Wearily, Gray set about fixing himself some coffee to prepare himself for the ordeal and sat drinking it while watching his dog eat breakfast, trying not to hope that Thea would be the other chaperon. Because he couldn’t afford to indulge that whim. Not when the blasted woman had already crawled under his skin and made a home there. Friends! Not while he still had the remaining shrivelled, battered remnants of his heart. Those bludgeoned pieces had taken many years to heal and wouldn’t survive another pummelling. Thea was just too tempting. Tempting enough to make him want to dismiss his painful past out of hand and plunge headlong into...what? Nowhere he was in a hurry to go to again. To take his mind off the unthinkable and frankly irrational thoughts it kept dwelling on, he decided to do something practical.
* * *
>
By the time Lord Fennimore was back, snapping orders and generally complaining about Trefor, Gray had relaid the fire, hauled in a day’s worth of logs and made two rounds of toast and slathered them in butter. The pair of them ate in silence, as was the old curmudgeon’s way, but he could see the man was also nervous and found himself intrigued at the idea. The unflappable head of the King’s Elite, a man who loathed pointless socialising, most people as a matter of course and had always been content with his crusty old bachelor ways, was in a total flap over a woman. Life certainly liked to throw up surprises.
If nothing else, following the pair of them would be hugely entertaining and, while Gray had never been a letter writer, because he didn’t really have a soul to write one to any more, he fully intended to fire off a brace of letters to his friends and comrades Warriner, Leatham, Flint and even Hadleigh, regaling them with the unheard-of, miraculous phenomenon as soon as it was over. Lord Fennimore was nervous because he was courting! He couldn’t resist a little dig to test the theory.

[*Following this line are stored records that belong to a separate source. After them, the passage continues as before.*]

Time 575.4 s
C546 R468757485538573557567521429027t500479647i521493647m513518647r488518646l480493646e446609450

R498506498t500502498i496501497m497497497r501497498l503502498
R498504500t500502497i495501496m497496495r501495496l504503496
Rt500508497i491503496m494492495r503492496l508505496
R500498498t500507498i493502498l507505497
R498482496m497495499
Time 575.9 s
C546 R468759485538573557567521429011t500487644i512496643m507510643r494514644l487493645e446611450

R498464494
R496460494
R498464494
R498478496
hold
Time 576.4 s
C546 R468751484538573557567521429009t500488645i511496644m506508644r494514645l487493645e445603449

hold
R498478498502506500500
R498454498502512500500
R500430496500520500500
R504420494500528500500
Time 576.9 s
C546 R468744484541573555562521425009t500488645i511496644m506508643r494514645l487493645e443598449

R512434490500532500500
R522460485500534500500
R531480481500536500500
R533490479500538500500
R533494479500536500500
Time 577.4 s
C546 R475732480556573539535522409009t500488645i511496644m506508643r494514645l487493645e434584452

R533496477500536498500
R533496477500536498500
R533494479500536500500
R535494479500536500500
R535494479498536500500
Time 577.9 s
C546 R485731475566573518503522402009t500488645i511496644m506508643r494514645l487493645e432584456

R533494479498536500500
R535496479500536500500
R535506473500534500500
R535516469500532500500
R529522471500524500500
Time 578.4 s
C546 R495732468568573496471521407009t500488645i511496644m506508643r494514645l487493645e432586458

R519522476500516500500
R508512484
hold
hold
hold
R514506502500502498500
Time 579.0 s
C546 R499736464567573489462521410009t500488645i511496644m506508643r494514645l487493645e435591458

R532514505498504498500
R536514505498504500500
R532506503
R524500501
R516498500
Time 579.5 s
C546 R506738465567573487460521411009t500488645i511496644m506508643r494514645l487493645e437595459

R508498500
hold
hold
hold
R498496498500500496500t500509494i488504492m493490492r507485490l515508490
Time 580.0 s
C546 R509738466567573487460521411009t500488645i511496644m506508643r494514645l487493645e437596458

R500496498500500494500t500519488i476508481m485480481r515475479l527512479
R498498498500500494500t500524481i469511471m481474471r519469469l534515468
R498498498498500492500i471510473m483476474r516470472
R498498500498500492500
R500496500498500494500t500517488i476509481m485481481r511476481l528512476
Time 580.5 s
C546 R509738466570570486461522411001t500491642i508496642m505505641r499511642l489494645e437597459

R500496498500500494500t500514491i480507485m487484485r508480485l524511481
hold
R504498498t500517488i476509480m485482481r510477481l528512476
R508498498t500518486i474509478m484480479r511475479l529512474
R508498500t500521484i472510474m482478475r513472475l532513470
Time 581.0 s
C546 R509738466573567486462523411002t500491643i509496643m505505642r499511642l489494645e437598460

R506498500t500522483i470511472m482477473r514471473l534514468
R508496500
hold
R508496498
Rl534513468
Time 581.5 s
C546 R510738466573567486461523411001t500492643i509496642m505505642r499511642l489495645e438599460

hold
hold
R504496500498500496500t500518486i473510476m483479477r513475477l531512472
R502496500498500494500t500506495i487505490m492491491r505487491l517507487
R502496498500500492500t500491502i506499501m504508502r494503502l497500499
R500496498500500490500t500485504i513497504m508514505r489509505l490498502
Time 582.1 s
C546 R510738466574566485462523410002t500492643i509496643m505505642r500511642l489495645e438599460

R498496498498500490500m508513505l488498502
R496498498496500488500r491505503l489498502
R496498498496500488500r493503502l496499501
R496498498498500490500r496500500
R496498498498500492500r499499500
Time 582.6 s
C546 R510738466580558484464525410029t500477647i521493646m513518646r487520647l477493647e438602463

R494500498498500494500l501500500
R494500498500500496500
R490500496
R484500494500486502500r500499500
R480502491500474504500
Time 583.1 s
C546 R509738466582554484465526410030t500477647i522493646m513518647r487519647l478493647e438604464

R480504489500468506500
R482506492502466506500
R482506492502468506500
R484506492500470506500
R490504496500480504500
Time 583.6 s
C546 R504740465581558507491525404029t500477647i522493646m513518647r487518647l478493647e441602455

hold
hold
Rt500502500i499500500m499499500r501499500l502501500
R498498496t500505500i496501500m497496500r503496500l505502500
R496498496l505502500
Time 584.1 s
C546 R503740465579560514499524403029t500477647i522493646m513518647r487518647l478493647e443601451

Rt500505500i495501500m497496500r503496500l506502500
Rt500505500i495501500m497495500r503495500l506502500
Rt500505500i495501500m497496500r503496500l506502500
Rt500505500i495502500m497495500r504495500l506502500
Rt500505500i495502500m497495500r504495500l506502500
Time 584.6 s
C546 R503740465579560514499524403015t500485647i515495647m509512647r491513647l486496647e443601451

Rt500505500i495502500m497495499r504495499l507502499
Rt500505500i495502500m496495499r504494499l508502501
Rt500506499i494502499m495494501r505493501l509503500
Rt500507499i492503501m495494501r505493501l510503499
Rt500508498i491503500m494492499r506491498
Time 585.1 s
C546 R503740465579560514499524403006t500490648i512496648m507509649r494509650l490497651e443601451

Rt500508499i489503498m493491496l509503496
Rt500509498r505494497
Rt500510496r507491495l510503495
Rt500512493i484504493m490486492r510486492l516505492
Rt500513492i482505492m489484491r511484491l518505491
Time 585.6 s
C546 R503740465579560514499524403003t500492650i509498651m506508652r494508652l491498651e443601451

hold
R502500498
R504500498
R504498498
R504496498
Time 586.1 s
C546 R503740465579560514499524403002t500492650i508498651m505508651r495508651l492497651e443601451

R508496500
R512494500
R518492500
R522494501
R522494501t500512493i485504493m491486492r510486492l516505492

‘You are not wearing that coat, are you?’
‘What’s wrong with it?’
‘Black? Perhaps a little staid for a vivacious woman like Lady Crudgington? If you’re intent on wooing her—only for King and country, of course—it sends out the wrong message. Black is for funerals and formal dinners, not invigorating gallops across the dewy, dawn-kissed fields...’ Biting the inside of his cheek, he enjoyed watching the old man stare down at his attire and dither.
‘Yes...you might be right. What should I wear? The green?’
‘Green will complement your eyes.’ Eyes that instantly narrowed at the sight of his uncontrollably twitching lips.
‘Get your fun elsewhere, Gray! This is business. Pure and simple. If the lady has an interest in me, I’d be a fool not to take advantage! She is detached enough from Gislingham not to offend him and close enough to be useful. That is exactly what being a good spy is all about, rather than alienating the villain’s closest living relative with your crass and improper and unwelcome seductions. Choose your opportunities wisely! Something I despair of you ever learning. Go sort out the horses! She will be here promptly at seven!’ He stomped off indignantly, but came back to the stable with a face like thunder, wearing the green coat and smelling uncharacteristically of expensive cologne.